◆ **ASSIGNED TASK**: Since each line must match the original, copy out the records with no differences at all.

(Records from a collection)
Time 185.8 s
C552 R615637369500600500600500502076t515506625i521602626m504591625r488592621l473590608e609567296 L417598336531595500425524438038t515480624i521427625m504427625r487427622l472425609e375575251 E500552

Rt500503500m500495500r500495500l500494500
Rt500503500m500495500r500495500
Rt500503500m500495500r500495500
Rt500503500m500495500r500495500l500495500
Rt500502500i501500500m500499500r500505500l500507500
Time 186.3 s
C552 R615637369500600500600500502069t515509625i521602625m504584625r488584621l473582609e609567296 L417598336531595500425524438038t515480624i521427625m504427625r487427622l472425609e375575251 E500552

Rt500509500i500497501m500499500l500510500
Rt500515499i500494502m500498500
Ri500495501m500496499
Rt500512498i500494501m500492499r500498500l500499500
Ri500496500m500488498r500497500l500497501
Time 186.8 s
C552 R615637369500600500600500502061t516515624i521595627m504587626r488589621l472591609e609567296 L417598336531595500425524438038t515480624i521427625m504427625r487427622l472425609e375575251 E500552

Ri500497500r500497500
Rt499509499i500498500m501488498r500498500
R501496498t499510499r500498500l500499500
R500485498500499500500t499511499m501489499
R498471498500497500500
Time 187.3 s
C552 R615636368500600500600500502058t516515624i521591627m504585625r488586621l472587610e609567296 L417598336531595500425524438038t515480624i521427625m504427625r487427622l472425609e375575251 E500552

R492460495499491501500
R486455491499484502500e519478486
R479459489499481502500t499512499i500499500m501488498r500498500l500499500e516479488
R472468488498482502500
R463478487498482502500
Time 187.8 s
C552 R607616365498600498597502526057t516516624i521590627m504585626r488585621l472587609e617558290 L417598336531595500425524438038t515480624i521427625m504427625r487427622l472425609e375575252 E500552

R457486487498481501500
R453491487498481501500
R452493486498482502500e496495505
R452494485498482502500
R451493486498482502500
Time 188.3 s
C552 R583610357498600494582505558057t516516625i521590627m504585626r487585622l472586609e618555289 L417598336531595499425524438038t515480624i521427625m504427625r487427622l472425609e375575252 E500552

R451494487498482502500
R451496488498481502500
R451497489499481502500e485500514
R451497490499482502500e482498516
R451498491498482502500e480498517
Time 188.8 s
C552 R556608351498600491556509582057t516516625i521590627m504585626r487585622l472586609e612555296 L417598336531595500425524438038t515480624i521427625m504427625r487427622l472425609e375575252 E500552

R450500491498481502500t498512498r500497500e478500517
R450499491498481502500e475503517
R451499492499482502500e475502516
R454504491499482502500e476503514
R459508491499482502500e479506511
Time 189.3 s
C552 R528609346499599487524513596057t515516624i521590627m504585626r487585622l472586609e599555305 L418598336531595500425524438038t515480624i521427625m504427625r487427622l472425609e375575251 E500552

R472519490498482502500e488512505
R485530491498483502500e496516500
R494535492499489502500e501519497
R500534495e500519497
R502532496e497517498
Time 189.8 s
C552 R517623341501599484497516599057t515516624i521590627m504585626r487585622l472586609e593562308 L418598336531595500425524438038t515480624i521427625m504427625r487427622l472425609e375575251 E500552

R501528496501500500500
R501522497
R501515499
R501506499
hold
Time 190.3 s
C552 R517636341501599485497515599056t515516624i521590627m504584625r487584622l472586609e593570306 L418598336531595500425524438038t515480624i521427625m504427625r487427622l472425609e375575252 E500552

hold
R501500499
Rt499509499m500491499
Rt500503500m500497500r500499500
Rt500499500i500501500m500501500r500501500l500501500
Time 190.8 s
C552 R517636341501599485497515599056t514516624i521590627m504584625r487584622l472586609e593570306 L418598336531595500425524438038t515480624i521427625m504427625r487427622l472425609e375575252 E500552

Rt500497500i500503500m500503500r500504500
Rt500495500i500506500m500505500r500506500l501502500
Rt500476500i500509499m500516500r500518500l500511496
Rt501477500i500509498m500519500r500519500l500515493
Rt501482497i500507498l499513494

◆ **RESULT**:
Time 185.8 s
C552 R615637369500600500600500502076t515506625i521602626m504591625r488592621l473590608e609567296 L417598336531595500425524438038t515480624i521427625m504427625r487427622l472425609e375575251 E500552

Rt500503500m500495500r500495500l500494500
Rt500503500m500495500r500495500
Rt500503500m500495500r500495500
Rt500503500m500495500r500495500l500495500
Rt500502500i501500500m500499500r500505500l500507500
Time 186.3 s
C552 R615637369500600500600500502069t515509625i521602625m504584625r488584621l473582609e609567296 L417598336531595500425524438038t515480624i521427625m504427625r487427622l472425609e375575251 E500552

Rt500509500i500497501m500499500l500510500
Rt500515499i500494502m500498500
Ri500495501m500496499
Rt500512498i500494501m500492499r500498500l500499500
Ri500496500m500488498r500497500l500497501
Time 186.8 s
C552 R615637369500600500600500502061t516515624i521595627m504587626r488589621l472591609e609567296 L417598336531595500425524438038t515480624i521427625m504427625r487427622l472425609e375575251 E500552

Ri500497500r500497500
Rt499509499i500498500m501488498r500498500
R501496498t499510499r500498500l500499500
R500485498500499500500t499511499m501489499
R498471498500497500500
Time 187.3 s
C552 R615636368500600500600500502058t516515624i521591627m504585625r488586621l472587610e609567296 L417598336531595500425524438038t515480624i521427625m504427625r487427622l472425609e375575251 E500552

R492460495499491501500
R486455491499484502500e519478486
R479459489499481502500t499512499i500499500m501488498r500498500l500499500e516479488
R472468488498482502500
R463478487498482502500
Time 187.8 s
C552 R607616365498600498597502526057t516516624i521590627m504585626r488585621l472587609e617558290 L417598336531595500425524438038t515480624i521427625m504427625r487427622l472425609e375575252 E500552

R457486487498481501500
R453491487498481501500
R452493486498482502500e496495505
R452494485498482502500
R451493486498482502500
Time 188.3 s
C552 R583610357498600494582505558057t516516625i521590627m504585626r487585622l472586609e618555289 L417598336531595499425524438038t515480624i521427625m504427625r487427622l472425609e375575252 E500552

R451494487498482502500
R451496488498481502500
R451497489499481502500e485500514
R451497490499482502500e482498516
R451498491498482502500e480498517
Time 188.8 s
C552 R556608351498600491556509582057t516516625i521590627m504585626r487585622l472586609e612555296 L417598336531595500425524438038t515480624i521427625m504427625r487427622l472425609e375575252 E500552

R450500491498481502500t498512498r500497500e478500517
R450499491498481502500e475503517
R451499492499482502500e475502516
R454504491499482502500e476503514
R459508491499482502500e479506511
Time 189.3 s
C552 R528609346499599487524513596057t515516624i521590627m504585626r487585622l472586609e599555305 L418598336531595500425524438038t515480624i521427625m504427625r487427622l472425609e375575251 E500552

R472519490498482502500e488512505
R485530491498483502500e496516500
R494535492499489502500e501519497
R500534495e500519497
R502532496e497517498
Time 189.8 s
C552 R517623341501599484497516599057t515516624i521590627m504585626r487585622l472586609e593562308 L418598336531595500425524438038t515480624i521427625m504427625r487427622l472425609e375575251 E500552

R501528496501500500500
R501522497
R501515499
R501506499
hold
Time 190.3 s
C552 R517636341501599485497515599056t515516624i521590627m504584625r487584622l472586609e593570306 L418598336531595500425524438038t515480624i521427625m504427625r487427622l472425609e375575252 E500552

hold
R501500499
Rt499509499m500491499
Rt500503500m500497500r500499500
Rt500499500i500501500m500501500r500501500l500501500
Time 190.8 s
C552 R517636341501599485497515599056t514516624i521590627m504584625r487584622l472586609e593570306 L418598336531595500425524438038t515480624i521427625m504427625r487427622l472425609e375575252 E500552

Rt500497500i500503500m500503500r500504500
Rt500495500i500506500m500505500r500506500l501502500
Rt500476500i500509499m500516500r500518500l500511496
Rt501477500i500509498m500519500r500519500l500515493
Rt501482497i500507498l499513494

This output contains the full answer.